Image has a huge universe on their hands with the Radiant series. We first got a taste of it with Kyle Higgins’ vision in Radiant Black, where he teamed up with Marcello Costa. Higgins had just come off fresh from a Power Rangers run, and you can tell that he had something brewing that he wanted to make his own. Radiant Black came out as a new superhero-style comic for a mature audience with tokusatsu-inspired roots. Radiant Black introduced us to a protagonist mature audiences can relate to, a 30-year-old with piling debt and with nothing really going the way they wanted it to. Throw in a set of superpowers and no instruction manual, and you got a recipe for a page-turner. Early on in the issues, we started to feel that there were plans for a much larger expanded universe, and we’ve got one. Radiant Red gives us more of a peek into the Radiant Universe and expands on the lore with its very own spinoff. This isn’t our first encounter with Satomi Sone, but it’s our first story centered on her and what’s going on in her head.

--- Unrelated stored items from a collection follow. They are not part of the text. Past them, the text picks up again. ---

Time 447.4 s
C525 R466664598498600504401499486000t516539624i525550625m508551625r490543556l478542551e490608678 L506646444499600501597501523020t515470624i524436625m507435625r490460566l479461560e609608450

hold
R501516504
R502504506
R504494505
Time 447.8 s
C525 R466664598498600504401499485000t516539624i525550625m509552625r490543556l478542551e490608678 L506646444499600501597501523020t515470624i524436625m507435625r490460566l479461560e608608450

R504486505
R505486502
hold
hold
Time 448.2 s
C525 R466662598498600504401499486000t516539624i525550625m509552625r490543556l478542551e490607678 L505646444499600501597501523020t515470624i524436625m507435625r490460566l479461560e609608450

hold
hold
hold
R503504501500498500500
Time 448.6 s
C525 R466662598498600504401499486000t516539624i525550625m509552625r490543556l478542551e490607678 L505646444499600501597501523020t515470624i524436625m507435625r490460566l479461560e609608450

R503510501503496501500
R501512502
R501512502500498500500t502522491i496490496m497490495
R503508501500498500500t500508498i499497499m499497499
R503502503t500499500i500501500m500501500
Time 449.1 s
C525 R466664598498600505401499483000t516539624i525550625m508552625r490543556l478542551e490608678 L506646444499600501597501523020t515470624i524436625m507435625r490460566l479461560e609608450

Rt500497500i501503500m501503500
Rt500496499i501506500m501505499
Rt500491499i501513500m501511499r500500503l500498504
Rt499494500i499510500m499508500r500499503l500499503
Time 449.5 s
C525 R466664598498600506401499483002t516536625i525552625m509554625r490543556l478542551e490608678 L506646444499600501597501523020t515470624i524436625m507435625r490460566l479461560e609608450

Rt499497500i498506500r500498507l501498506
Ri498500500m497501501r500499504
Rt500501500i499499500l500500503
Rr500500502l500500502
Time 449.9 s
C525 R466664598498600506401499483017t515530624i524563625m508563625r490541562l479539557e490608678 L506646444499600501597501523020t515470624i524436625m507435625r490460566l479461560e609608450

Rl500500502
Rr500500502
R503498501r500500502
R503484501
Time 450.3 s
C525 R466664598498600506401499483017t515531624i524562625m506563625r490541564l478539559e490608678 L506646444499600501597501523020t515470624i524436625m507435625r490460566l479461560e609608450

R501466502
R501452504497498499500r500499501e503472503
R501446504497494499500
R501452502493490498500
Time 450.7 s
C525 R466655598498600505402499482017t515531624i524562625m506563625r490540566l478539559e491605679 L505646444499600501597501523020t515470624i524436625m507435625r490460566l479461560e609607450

Written by Cherish Chen, we’re thrown into Satomi Sone’s life, where we see that it is already tumultuous and seems like it’s only going downhill from there. We are introduced to other elements of her life where she’s not just a matter-absorbing criminal/superhero. She’s also a fiance and a middle school teacher that is great at providing a contrast to the bright glowing red of her other persona. The Radiant Universe has been great at providing a balance that even in the moments without powers or super suits, the stuff going on in the pages still really matters and has gravity. Chen does a great job at making us really feel the weight of that gravity and the complications in Satomi’s life.
The artwork in this book is on par with what we previously saw in the Radiant Universe but brings just enough difference to give the book its own sense of style. The art by David Lafuente is a little different from what we’ve gotten in the Radiant Black series with his more exaggerated style. We get more of a cartoonish look with the less real-world anatomy and more expressive facial expressions we usually see in anime or manga. The art style was an interesting choice for a mature comic with a fairly serious feel. There were also some moments in the book where I was immediately drawn to some odd proportions that took me out of the story for a moment. This is far from Lafuente’s first professional book, and I’ve seen his work before in other books like Spider-Man or The Flash, and similar instances don’t come to mind.
The coloring for the book is done by Miguel Muerto, and I feel this is where the book really shines. Muerto is the MVP for issue #1 in my eyes. The colors were vibrant and perfect for each scene. Muerto was able to balance the vibrant colors with some great shading that provided a contrast in emotion in other scenes. Muerto makes the color red an almost tangible element to Satomi’s life, and I feel like the red shading or outlining will become synonymous with Satomi’s other persona.
The Radiant Universe spins off in an exciting direction with Radiant Red that shares some of the strong Power Rangers or Ultraman themes that we saw in Radiant Black. The tying of the different colors to different personalities also makes me think of the different Lantern Corps in the Green Lantern series. Aside from what I consider minor issues in the first installment of the Radiant Red series, I look forward to seeing more from this team and what they have in store for Satomi.